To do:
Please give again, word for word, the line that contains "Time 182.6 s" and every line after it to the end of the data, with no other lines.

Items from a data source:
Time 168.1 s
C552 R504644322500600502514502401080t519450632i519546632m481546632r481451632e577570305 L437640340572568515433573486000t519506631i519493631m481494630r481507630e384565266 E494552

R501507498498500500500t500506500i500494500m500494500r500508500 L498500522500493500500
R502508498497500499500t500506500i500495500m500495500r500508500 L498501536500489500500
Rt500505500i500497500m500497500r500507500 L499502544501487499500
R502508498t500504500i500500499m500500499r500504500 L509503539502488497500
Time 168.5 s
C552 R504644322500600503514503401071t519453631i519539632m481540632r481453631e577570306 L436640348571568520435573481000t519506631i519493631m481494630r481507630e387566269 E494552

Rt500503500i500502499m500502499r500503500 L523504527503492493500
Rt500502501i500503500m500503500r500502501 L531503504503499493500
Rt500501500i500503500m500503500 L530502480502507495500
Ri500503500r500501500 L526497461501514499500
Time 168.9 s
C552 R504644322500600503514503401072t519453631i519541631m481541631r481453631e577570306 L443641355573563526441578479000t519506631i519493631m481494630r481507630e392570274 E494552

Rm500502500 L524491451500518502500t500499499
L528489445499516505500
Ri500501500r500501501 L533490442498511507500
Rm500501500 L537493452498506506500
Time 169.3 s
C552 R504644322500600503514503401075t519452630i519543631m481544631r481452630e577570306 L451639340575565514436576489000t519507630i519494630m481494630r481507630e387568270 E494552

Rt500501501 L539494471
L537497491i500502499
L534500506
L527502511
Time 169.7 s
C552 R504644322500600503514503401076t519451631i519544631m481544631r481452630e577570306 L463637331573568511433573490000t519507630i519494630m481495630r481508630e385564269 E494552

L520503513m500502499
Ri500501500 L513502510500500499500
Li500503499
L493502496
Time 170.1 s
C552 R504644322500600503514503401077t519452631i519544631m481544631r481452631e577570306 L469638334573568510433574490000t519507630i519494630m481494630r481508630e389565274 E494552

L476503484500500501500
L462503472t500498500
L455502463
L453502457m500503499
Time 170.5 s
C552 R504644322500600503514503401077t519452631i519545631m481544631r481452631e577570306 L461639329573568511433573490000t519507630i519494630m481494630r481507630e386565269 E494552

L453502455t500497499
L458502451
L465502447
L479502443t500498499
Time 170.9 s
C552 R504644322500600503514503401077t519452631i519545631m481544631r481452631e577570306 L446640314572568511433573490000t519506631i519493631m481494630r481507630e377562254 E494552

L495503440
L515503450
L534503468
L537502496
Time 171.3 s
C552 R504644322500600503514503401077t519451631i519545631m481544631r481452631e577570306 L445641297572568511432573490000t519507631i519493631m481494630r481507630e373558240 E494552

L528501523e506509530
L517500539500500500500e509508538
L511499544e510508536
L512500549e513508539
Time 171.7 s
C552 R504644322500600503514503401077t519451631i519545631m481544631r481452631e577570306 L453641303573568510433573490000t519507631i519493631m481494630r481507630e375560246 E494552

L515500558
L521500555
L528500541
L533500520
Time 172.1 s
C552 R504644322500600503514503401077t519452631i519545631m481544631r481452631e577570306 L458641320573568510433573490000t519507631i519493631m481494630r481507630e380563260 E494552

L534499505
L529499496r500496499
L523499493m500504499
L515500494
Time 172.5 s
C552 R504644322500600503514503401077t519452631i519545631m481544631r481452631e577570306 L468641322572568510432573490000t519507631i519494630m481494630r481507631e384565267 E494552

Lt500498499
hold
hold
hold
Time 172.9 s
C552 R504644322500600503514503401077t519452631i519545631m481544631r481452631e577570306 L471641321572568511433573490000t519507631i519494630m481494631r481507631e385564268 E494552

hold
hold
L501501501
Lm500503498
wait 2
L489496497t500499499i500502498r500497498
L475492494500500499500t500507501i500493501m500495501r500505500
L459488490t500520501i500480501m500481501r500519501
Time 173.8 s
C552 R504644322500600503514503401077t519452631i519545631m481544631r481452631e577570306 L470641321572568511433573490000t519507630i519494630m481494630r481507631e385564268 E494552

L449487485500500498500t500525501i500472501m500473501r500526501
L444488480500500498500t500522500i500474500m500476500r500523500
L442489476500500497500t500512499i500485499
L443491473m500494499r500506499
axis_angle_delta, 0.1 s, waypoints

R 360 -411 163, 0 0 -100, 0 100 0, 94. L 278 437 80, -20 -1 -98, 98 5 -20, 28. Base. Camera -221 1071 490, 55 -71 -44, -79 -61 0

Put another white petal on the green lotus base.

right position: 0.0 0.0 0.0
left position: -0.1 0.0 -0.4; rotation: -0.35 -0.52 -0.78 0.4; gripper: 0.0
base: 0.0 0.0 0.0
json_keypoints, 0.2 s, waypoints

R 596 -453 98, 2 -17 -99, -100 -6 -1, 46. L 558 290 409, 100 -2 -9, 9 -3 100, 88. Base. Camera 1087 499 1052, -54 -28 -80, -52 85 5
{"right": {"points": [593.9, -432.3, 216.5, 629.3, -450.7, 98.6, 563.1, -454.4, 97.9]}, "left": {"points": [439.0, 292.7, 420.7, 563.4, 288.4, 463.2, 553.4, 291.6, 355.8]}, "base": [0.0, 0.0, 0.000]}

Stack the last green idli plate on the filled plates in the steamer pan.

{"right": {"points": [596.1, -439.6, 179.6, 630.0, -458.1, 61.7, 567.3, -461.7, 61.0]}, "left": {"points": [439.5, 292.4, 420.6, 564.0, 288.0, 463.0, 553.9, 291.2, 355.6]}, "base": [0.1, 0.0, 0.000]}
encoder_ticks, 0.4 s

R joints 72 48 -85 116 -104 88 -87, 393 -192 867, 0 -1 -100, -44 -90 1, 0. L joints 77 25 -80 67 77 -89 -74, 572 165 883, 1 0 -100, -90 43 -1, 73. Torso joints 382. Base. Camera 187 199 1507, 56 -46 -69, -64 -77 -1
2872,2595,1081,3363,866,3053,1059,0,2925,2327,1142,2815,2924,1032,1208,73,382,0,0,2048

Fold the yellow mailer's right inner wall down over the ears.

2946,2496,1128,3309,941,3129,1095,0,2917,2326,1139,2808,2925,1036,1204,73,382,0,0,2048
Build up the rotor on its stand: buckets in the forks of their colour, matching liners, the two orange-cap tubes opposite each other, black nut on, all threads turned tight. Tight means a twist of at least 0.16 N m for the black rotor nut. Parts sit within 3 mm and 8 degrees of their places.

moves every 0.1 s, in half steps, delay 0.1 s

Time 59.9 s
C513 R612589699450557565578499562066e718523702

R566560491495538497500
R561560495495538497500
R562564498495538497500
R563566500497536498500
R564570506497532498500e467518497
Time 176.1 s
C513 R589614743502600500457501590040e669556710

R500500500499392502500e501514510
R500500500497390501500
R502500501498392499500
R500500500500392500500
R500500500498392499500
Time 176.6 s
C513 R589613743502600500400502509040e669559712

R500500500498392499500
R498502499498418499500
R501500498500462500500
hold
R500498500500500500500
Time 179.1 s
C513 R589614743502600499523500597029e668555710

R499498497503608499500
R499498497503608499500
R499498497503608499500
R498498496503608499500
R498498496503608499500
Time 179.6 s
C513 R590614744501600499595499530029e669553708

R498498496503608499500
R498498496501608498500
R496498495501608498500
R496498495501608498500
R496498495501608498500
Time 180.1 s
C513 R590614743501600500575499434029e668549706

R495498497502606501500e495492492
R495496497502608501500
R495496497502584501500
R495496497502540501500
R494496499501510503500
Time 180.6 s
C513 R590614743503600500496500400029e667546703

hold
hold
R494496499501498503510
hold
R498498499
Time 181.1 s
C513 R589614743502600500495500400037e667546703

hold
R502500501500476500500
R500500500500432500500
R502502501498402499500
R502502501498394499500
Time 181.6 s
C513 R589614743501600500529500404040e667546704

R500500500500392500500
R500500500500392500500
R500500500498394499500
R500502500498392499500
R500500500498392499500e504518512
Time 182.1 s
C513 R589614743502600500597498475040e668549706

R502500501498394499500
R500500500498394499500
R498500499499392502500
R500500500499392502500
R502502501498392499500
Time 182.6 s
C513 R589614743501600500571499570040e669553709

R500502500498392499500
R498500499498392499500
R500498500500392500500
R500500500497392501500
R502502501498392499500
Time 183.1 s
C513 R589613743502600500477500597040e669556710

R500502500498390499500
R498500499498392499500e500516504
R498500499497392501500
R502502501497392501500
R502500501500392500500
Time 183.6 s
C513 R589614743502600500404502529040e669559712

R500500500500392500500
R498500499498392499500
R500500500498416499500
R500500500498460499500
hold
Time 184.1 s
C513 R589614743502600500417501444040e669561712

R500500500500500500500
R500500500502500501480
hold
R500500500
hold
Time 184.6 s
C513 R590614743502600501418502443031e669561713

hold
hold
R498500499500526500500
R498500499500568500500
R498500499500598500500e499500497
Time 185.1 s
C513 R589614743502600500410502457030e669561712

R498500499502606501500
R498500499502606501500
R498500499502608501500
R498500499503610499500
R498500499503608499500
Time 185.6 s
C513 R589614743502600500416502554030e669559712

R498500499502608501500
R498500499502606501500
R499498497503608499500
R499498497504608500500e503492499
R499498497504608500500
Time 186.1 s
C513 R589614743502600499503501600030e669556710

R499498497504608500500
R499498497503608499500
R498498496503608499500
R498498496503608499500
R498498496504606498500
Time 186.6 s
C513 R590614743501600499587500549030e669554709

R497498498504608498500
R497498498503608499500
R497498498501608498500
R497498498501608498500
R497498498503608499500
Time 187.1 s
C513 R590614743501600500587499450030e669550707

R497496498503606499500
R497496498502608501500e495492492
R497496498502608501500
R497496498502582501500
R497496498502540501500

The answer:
Time 182.6 s
C513 R589614743501600500571499570040e669553709

R500502500498392499500
R498500499498392499500
R500498500500392500500
R500500500497392501500
R502502501498392499500
Time 183.1 s
C513 R589613743502600500477500597040e669556710

R500502500498390499500
R498500499498392499500e500516504
R498500499497392501500
R502502501497392501500
R502500501500392500500
Time 183.6 s
C513 R589614743502600500404502529040e669559712

R500500500500392500500
R498500499498392499500
R500500500498416499500
R500500500498460499500
hold
Time 184.1 s
C513 R589614743502600500417501444040e669561712

R500500500500500500500
R500500500502500501480
hold
R500500500
hold
Time 184.6 s
C513 R590614743502600501418502443031e669561713

hold
hold
R498500499500526500500
R498500499500568500500
R498500499500598500500e499500497
Time 185.1 s
C513 R589614743502600500410502457030e669561712

R498500499502606501500
R498500499502606501500
R498500499502608501500
R498500499503610499500
R498500499503608499500
Time 185.6 s
C513 R589614743502600500416502554030e669559712

R498500499502608501500
R498500499502606501500
R499498497503608499500
R499498497504608500500e503492499
R499498497504608500500
Time 186.1 s
C513 R589614743502600499503501600030e669556710

R499498497504608500500
R499498497503608499500
R498498496503608499500
R498498496503608499500
R498498496504606498500
Time 186.6 s
C513 R590614743501600499587500549030e669554709

R497498498504608498500
R497498498503608499500
R497498498501608498500
R497498498501608498500
R497498498503608499500
Time 187.1 s
C513 R590614743501600500587499450030e669550707

R497496498503606499500
R497496498502608501500e495492492
R497496498502608501500
R497496498502582501500
R497496498502540501500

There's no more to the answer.